The runtime flow is:

  1. EventBridge triggers the ingestor at 08:00 UTC
  2. the ingestor fetches Brent and WTI from EIA
  3. it writes raw JSON files into the raw bucket
  4. S3 triggers the transformer
  5. the transformer merges the series and computes the Brent/WTI spread
  6. it writes a dated output file and overwrites processed/latest.json
  7. your website reads the latest processed file

That’s the pipeline end to end.


Step 1: Create the repository structure first

Before I touched AWS, I laid out the repo cleanly first.

Use this structure:

GlobalShock/
├── lambdas/
│   ├── ingestor/
│   │   └── handler.py
│   ├── transformer/
│   │   └── handler.py
│   └── api/
│       └── handler.py
├── infra/
│   └── cloudformation.yaml
├── deploy.sh
├── README.md
└── .gitignore

It also keeps the infrastructure and Lambda code separated, which makes the stack much easier to work with.

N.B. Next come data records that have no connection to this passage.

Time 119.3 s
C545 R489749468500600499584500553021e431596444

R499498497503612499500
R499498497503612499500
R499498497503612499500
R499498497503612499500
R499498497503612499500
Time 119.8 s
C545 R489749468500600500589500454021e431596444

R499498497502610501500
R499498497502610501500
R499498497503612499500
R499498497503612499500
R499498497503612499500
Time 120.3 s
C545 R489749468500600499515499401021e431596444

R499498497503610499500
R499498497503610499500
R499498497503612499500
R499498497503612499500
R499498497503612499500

Step 2: Build the CloudFormation stack first

I wanted the buckets, IAM, Lambdas, and schedule in place first, so the rest of the pipeline had a proper frame.

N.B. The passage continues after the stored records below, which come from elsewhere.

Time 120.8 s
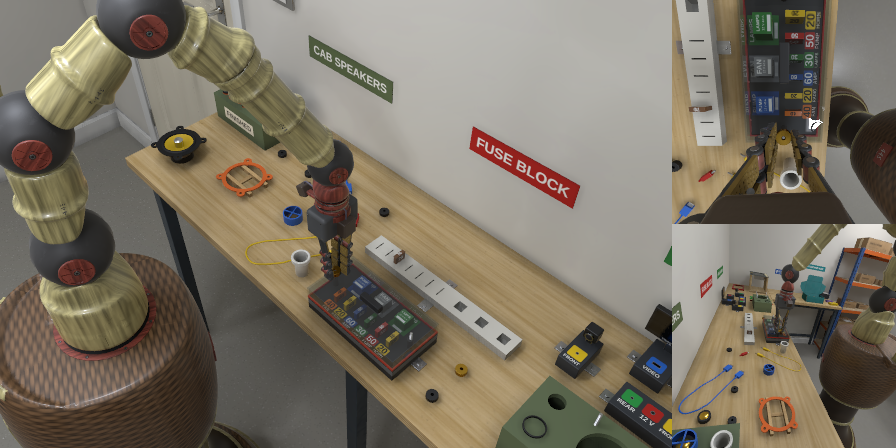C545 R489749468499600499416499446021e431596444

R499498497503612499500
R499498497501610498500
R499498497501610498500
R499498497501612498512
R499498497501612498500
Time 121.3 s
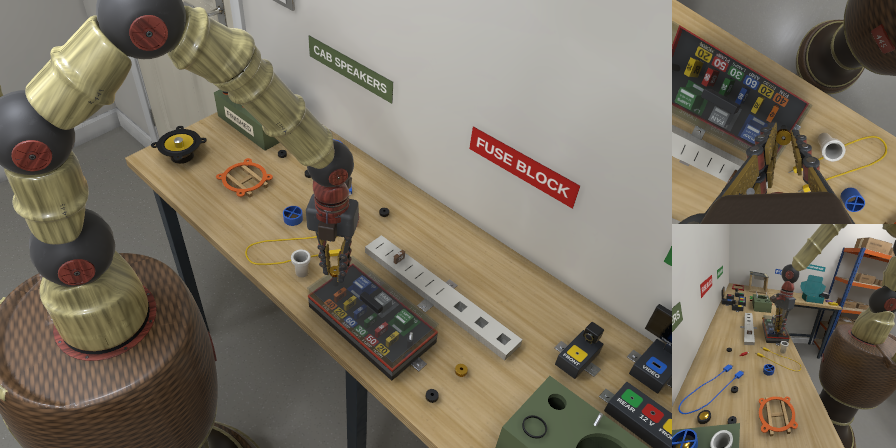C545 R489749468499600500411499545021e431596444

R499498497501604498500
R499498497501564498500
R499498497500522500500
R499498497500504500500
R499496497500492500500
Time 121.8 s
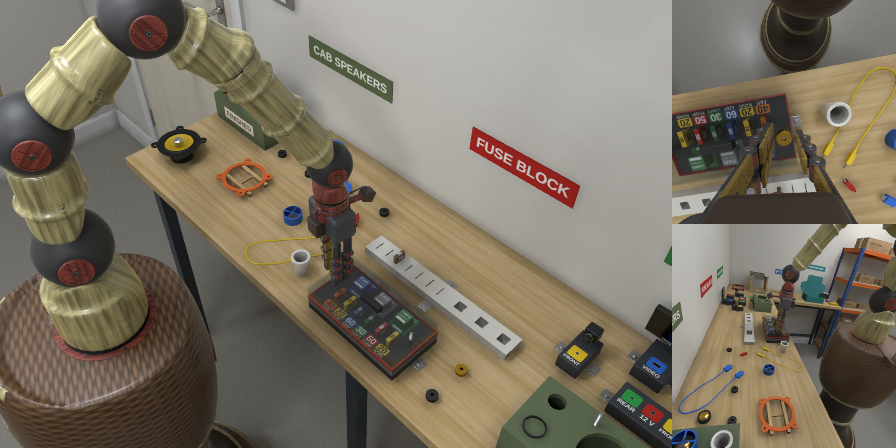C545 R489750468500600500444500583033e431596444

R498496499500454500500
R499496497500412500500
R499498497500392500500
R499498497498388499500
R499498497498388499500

Your CloudFormation stack in infra/cloudformation.yaml should be responsible for:

  • creating the two S3 buckets
  • setting the raw bucket lifecycle to expire raw snapshots after 90 days
  • creating one IAM role shared by the Lambdas
  • creating the three Lambda functions
  • wiring the EventBridge rule to the ingestor
  • granting Lambda permission where needed

What the buckets are for

The raw bucket stores one snapshot per ticker per day.

The processed bucket stores the merged output your site reads from.

I parameterised the bucket names so the stack stays reusable:

  • ${ProjectName}-raw-${AccountId}
  • ${ProjectName}-processed-${AccountId}

What the role needs

The Lambdas share one IAM role with S3 read/write access. For this stage, the role mainly needs:

  • CloudWatch Logs write permissions
  • read/write permissions on both pipeline buckets

What the schedule should be

Your EventBridge rule is:

ScheduleExpression: "cron(0 8 * * ? *)"

That means the ingestor runs at 08:00 UTC daily, which is late enough that the previous day’s close is available.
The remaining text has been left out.